John Hawley Kerry died today. His son, Glenn (executor and long-time business associate), telephoned earlier to give us the news. According to my records John’s date of birth was August 5, 1929. So he achieved his 93rd year. Reportedly he had cancer. When I saw him last (shortly before his birthday) he looked well and professionally attired as always.
John was unquestionably my preferred client throughout my entire practice of law. We had a lot in common. Each of us was driven by a strict business sense devoted primarily to service and quality for those whom we represented. Equally significant is the fortuitous alliance each of us had with Raymond Algernon Jamieson QC who reportedly took John under his wings when John first arrived in Almonte many, many years ago. It was a generosity which John subsequently extended to me upon my own arrival in town. In short both John and I were familiar with the antique law office of R. A. Jamieson QC at 74 Mill Street.
For over thirty years (until my open heart surgery dissuaded me from a daily breakfast diet of bacon and eggs), every day of the business week, John, I and four other “regulars” (among them Nick Magus, W. Ross Taggart OLS, Joe Sensenstein and occasionally Mr. Justice C. J. Newton QC) foregathered each morning at the Superior Restaurant on Mill Street to put on the nose bag and for coffee and a chat. In spite of our business (or golf) attire we often resembled school boys, recalling the corny jokes and nonsense stories. John was however always the picture of propriety. If any one of us engaged in diminishing remarks about another person, John would invariably stay out of the fray. If however he were pressed for comment it was likely as saccharine as, “Well, he had his good faults!”
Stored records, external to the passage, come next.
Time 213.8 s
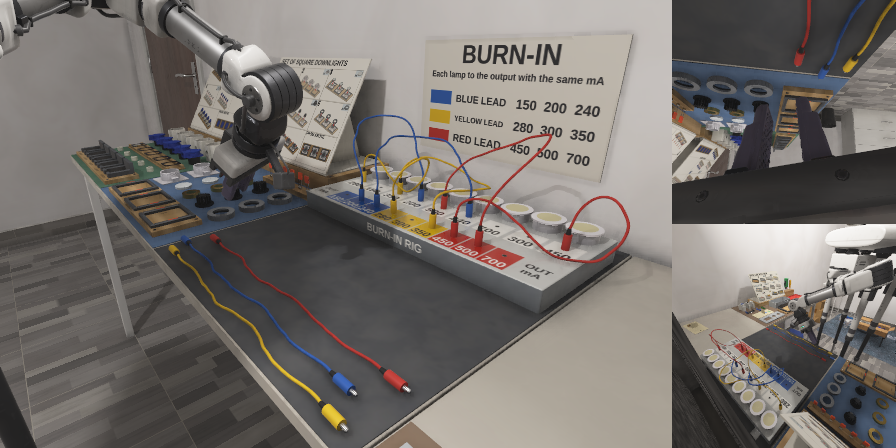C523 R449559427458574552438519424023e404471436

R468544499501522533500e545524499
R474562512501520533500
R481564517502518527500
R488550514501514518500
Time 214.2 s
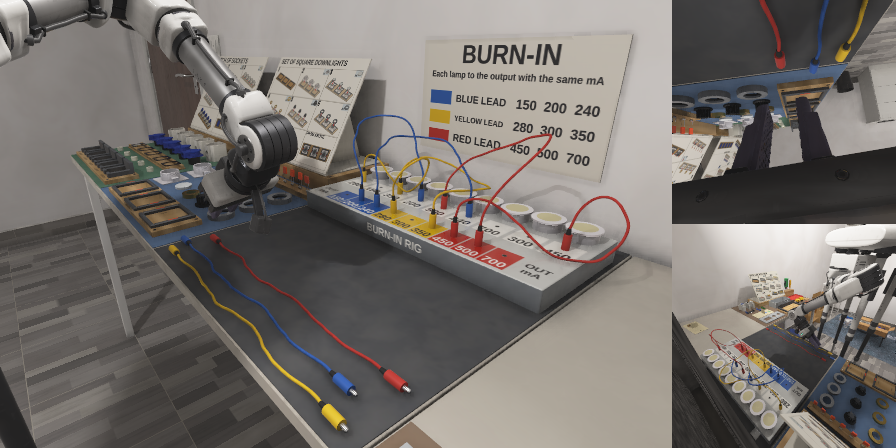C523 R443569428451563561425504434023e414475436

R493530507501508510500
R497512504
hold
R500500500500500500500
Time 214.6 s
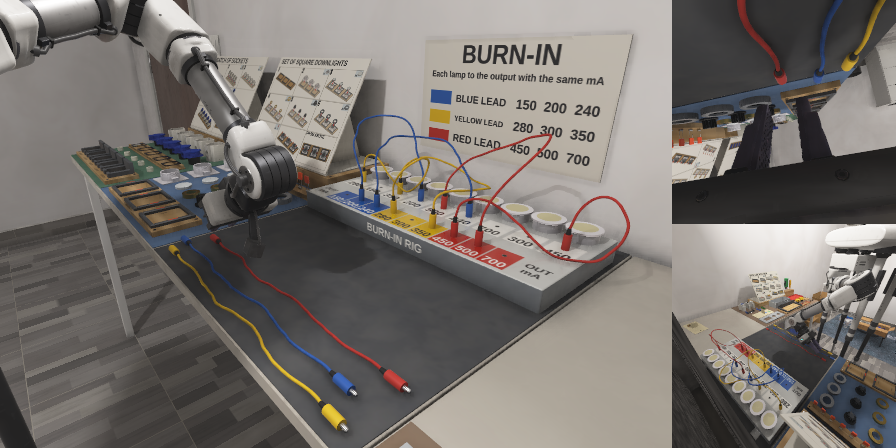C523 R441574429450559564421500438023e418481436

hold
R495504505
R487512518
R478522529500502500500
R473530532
I am indebted to John not only for the frequency and regularity of his business retainers but also for their singularity. Given the distinguishable and broad scope of his commericial ventures (Including in particular the ultimate dissolution of the funeral business) I was afforded the opportunity to expand my own realm of professional experiences.
But the most important feature of my relationship with John Hawley Kerry was that I unhesitatingly call him my friend and I believe he considered me likewise. We had that facility and readiness of communication which brightens a close acquaintance. After carrying on with one another over such a prolonged period of time we frequently spoke in cryptic terms to one another or perhaps they were mere comic allusions which enthralled us. It was this frolicking which I esteemed in particular because otherwise I knew John to be a stern and controlled man. Indeed the circumstance of our first meeting (involving the perpetual care fund of the Auld Kirk Cemetery and the Government of Ontario) persuaded me that John Hawley Kerry was not a man with whom one engages without deference and a degree of caution. In that particular case he succeeded to dilute what otherwise would have been a costly bureaucratic prescription.
As I wrote to John’s family a moment ago, their father’s death unquestionably marks the end of an era. So many of the historic ghosts of Almonte’s Mill Street (its main seat of affairs) and business enterprises stretching to the Town of Carleton Place have been in an instant swallowed up by John’s death.